Dedicated to my revered friend, Romain Rolland

CHAPTER 1 - THE BRAHMIN’S SON

ENG

GER

In the shade of the house, in the sunshine on the river bank where the boats were, in the shade of the forest of shala trees, in the shade of the fig tree, this is where Siddhartha grew up, the brahmin’s most handsome son, the young falcon, alongside his friend Govinda, the brahmin’s son. His pale shoulders were bronzed by the sunshine on the river bank, when he was bathing, when performing ceremonious ablutions, when making holy sacrifices. Shadow flowed into his dark eyes in the mango groves, when playing boyish games, when his mother sang, when he talked with the wise ones. Siddhartha spent many hours in conversation with the wise ones, he practised his skills of rhetoric with Govinda, practised the art of thought with Govinda, in order to achieve mystic contemplation. He was already able to utter the holy word, Om, in silence, the word of words, in silence to utter it and draw it in with his breath, in silence to utter it and send it out with his breath, his mind collected, his brow surrounded with the light of the clear-thinking soul. He was already able to understand, in his innermost being, the nature of Atman, indestructible, at one with the universe.

Joy sprang up in his father’s heart when he saw his son, the learned one, the one with a thirst for knowledge, joy sprang up when he foretold that he would grow into a wise man and a priest, a prince among the brahmins.

Bliss sprang up in his mother’s breast when she saw her son, when she saw him walk, when she saw him sit down and stand up, Siddhartha, the strong one, the handsome one, walking on his slender legs, when, with perfect decorum, he her offered her his greetings.

Love was stirred in the hearts of the brahmins’ daughters when they saw Siddhartha walk through the streets of the town, his luminous brow, the eyes of a king, his narrow hips.

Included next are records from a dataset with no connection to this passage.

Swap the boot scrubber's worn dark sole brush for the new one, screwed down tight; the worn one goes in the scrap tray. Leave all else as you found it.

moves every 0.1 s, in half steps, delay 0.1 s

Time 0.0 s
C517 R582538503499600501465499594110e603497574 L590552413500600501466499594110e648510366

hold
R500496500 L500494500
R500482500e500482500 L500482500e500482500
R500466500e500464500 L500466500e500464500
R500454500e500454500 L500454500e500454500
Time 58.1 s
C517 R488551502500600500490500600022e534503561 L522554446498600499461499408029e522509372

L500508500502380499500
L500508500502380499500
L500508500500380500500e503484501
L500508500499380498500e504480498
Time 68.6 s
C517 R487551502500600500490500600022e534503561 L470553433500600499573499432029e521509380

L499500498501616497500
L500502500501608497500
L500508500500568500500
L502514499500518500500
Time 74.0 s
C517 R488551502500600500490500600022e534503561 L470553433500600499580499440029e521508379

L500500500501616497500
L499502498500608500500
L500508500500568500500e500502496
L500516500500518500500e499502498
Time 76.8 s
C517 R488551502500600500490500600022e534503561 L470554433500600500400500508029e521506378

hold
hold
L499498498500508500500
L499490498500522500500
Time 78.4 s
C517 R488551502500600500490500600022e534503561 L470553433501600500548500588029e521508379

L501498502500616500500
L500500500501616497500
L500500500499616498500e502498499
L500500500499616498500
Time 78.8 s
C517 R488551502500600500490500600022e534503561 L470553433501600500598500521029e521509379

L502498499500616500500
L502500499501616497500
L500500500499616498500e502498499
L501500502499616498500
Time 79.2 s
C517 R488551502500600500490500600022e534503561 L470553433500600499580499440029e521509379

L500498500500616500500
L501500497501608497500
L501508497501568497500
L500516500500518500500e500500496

But the one who loved him more than all the others was Govinda, his friend, the brahmin’s son. He loved Siddhartha’s eyes and his noble voice, he loved his walk and the perfect grace of his movements, he loved everything that Siddhartha did or said, and most of all he loved his soul, his lofty and fiery thoughts, the bright glow of his will, his lofty vocation. Govinda knew that Siddhartha would never become a mediocre brahmin, no lazy officiator of sacrifices, no greedy peddler of magic spells, no rhetorician of vain and empty speech, no sly or malevolent priest, and also never become a good but stupid sheep in the flock of many. No, and he too, Govinda, had no wish to become one such, not one of those brahmans that are numbered in their thousands. He wanted to be a follower of Siddhartha, the beloved, the noble. And if Siddhartha ever became a god, if he ever went to join the luminous ones, then Govinda would follow him, as his friend, as his companion, as his servant, as his spear carrier, his shadow.

Everyone loved Siddhartha in the same way. To everyone he brought joy.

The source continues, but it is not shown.